Coming of Age Between the Mid-1970s and 1980s:
This era saw major mass-media attention in print and on television. One of the main events was Anita Bryant’s campaign to repealing a gay rights ordinance in Florida. The were the Stonewall Riots in New York City and several major motion pictures came out with strong gay and lesbian images. Interestingly enough, in the introduction Fellows relates the story of Minnie, who was an old maid in very manly dress. You can just bet you bottom dollar that Minnie was as confused as the young men in these stories. I can witness that by mentioning my own self-sufficient, farmer aunt who came out at 66, found a partner and now lives in Taos, New Mexico with a pack of lesbians.
Many of these men left the farms to make lives for themselves in urban areas while still retaining that sense of belonging on a farm. Will Fellows writes that men who have moved into cities and urban areas have been “informed by a hard-working, persistent passion to be productive and nurturing. There is mention of AIDS and deaths of friends. Some men who now live in cities said they would return home if the were stricken with the disease. They would be back with people who would care for them, no matter what.

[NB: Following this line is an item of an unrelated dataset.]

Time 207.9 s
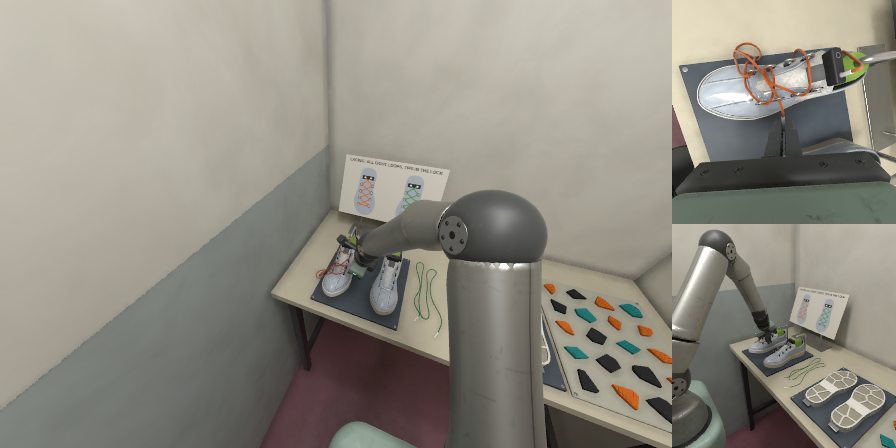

Fellows goes on to say that he “sees the Gay Farm Boys Project as “something of a tribute to the lives of boys who come to discover that, however much they have a sense of belonging on the farm, something fundamental in their natures makes misfits of them.” It seems to me that many of these men were more like hybrid ears of corn growing up in their predictable mid-western fields.
I would recommend this book to anyone who is gay and grew up on a farm, anyone that knows someone who is gay that grew up on a farm or anyone who wants a clearer understanding of gay culture. (University of Wisconsin Press, ISBN: 0-299-15080-1).